So, you get at those points in time, and this is what's happening now with the equity side. It's not necessarily economic growth or what they expect in profits, et cetera. It's where can I put my money that I think I'm at least going to get the majority of it back?
Europe is in serious, serious trouble. Italy is kind of like moving toward creating a two-tier monetary system. This is what happens historically. Great Depression, there were over 200 cities in the US that issued their own currency. They did the same thing called notgeld in Germany during the hyperinflation period. Companies were issuing their own currency. They always go for premium versus the government.
And if you look at what survived the hyperinflation of Germany, it was real estate and corporate assets. When they came out with the new currency in 1925, it was backed by real estate. So you reach these points where it's tangible assets versus anything on the public side. And I strongly advise everybody, do not own any municipal bonds, state bonds. The Fed US treasuries are probably good still for another two to three years. After that, forget it.
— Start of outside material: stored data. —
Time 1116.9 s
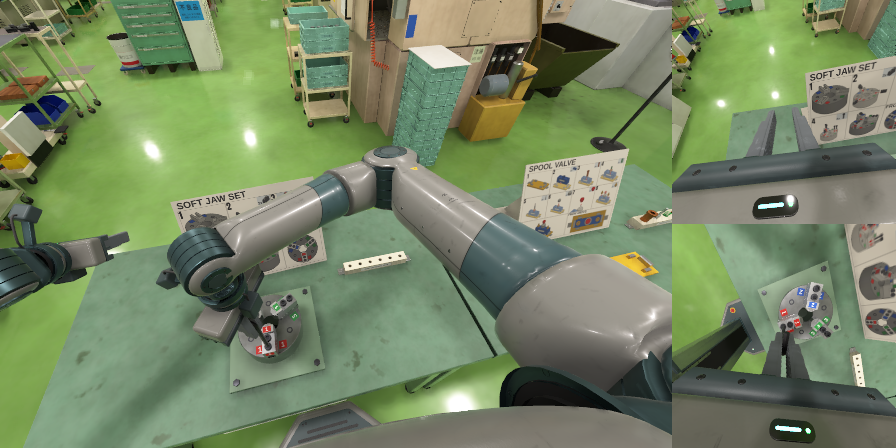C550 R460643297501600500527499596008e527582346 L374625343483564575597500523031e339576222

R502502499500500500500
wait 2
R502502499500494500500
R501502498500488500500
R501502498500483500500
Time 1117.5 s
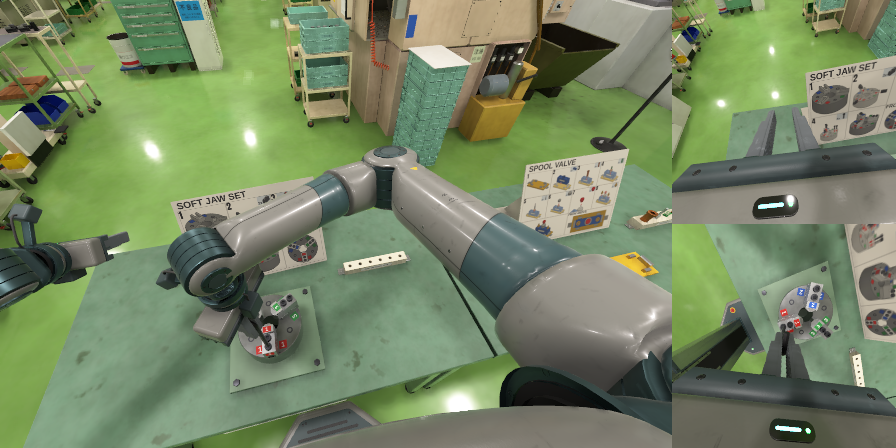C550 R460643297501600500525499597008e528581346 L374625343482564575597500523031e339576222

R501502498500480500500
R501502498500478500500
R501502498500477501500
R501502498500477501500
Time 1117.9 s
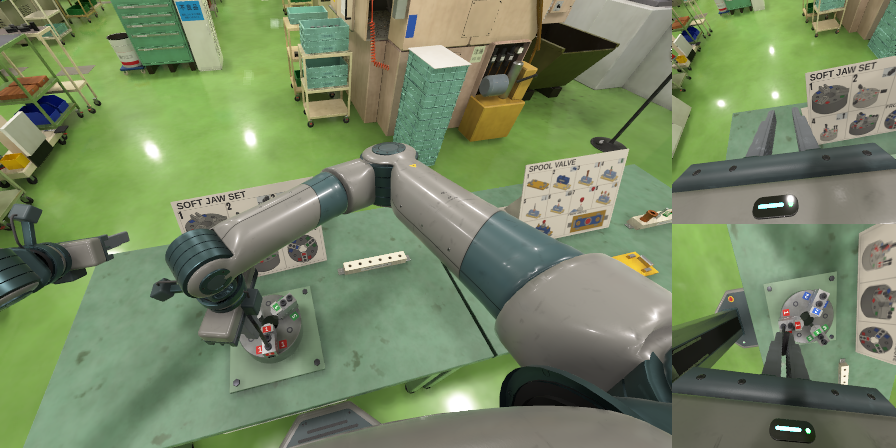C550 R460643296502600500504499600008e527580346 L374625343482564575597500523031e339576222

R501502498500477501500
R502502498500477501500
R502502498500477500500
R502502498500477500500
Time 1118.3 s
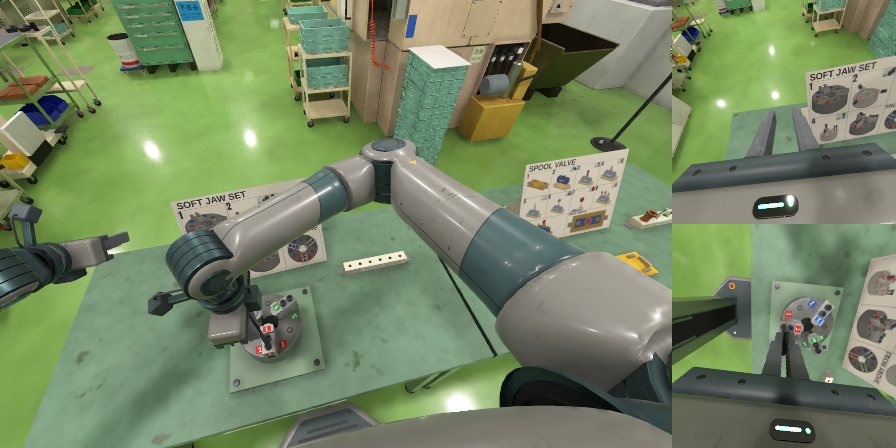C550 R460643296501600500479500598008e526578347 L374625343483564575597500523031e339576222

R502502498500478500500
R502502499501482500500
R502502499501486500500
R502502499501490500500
Because what will happen is that you start getting a couple municipal defaults and then it spreads like a contagion. They start looking around and say, "Oh, gee, who's next?" This is what happened with Greece. And soon as Greece got in trouble back in 2010, the markets made a lot of money. Traders, okay, fine. Then they looked around and said, "Hm, that's interesting. Who's next on the list? Oh, Portugal, yeah. Then Spain and Italy." Then they even went after France. That's how capital moves. It's a contagion.
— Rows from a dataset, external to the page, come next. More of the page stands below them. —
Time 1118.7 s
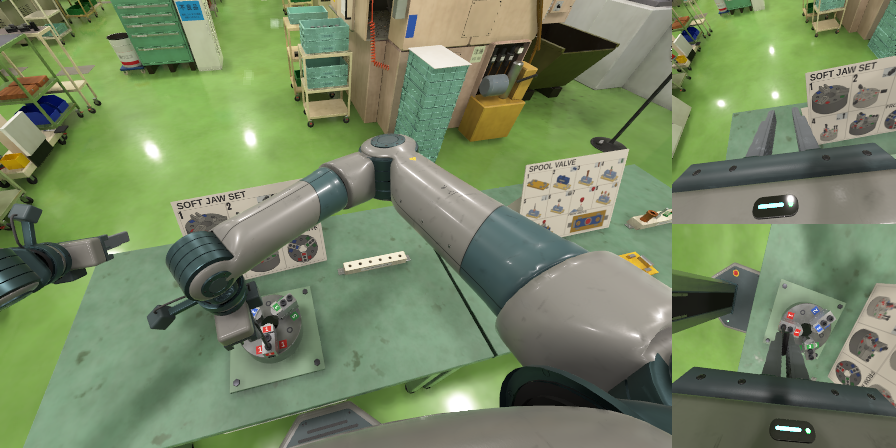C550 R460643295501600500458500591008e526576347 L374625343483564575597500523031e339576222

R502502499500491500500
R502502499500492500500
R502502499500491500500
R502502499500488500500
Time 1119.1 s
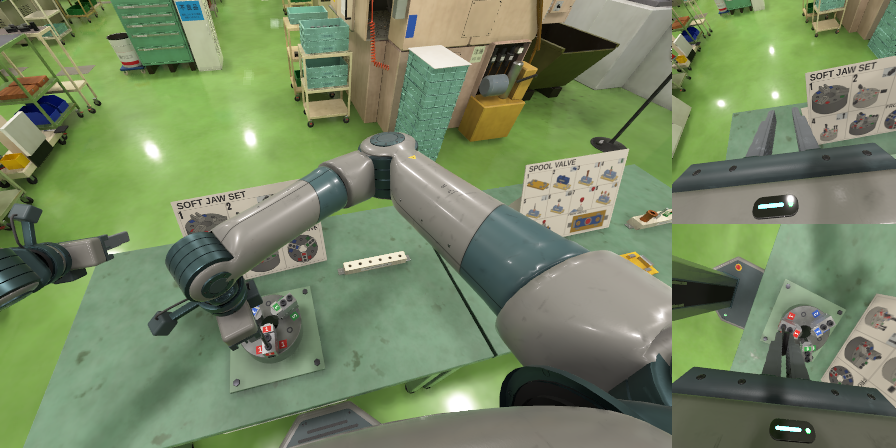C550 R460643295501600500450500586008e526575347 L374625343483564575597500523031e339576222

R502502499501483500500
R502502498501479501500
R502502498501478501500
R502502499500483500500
And you're going to read 1931 chapter, Hubert Hover Memoirs. He explain the same exact thing. He says, "Capital acted like a loose cannon on the deck of a ship in the middle of a hurricane." He said, "Shooting off in every which direction so fast they couldn't even form a committee to figure out what was going on." Once Austria defaulted, that's it. Germany was next. Everybody ends up defaulting. Even Britain went into a moratorium. So, it's a contagion.
So once you get that first crack, that's it. The only thing that's going to up are private assets.
Chris Martenson: And let's explore that a little bit. So obviously, we had a long up-cycle here and I'm wondering – first question is where are we in that cycle in terms of your Economic Confidence Model? And second, when it does finally turn the corner, something you said earlier – let me see if can phrase it correctly. The central banks might be able to wiggle things around at the margin but they can't change the trend. So when this trend changes, you're saying here that private assets are going to be a better place to be than public assets, not state, not muni, things like that. Maybe treasuries but maybe not Euro area sovereign debt, things like that, if I've captured all that right.
So when this turns, what do you think this looks like?
Martin Armstrong: It looks like we're heading – that the next business cycle on the Economic Confidence Model bottoms in January. So the next wave is basically in a six year wave. So this one has been deflationary, which is why the quantitative easing has failed, et cetera. The next one will be inflationary.
So this is what the markets are starting to show you. Gold has kind of poked its head up, finally. But unlike the gold bugs, I mean, just listen to what they say, "Oh, everything's going to crash and only gold's going to up." Sorry, the stock market has been making new highs with gold.
If you look historically, it's the private versus the public. So gold will only move opposite of private assets when you're on a gold standard. When you're not on a gold standard, gold will move with the rest of the private assets, and both are moving up.
So the next wave, they're showing you what's coming. And then next wave is going to be an inflationary one, and that's probably going to run off into a peak around 2024. But we have serious problems heading in here. I would say you have a major crisis coming on monetary side. We'll probably see something similar to like an international meeting of Bretton Woods, et cetera, most likely by 2021 to 2022, not that you're going back to gold standard or something.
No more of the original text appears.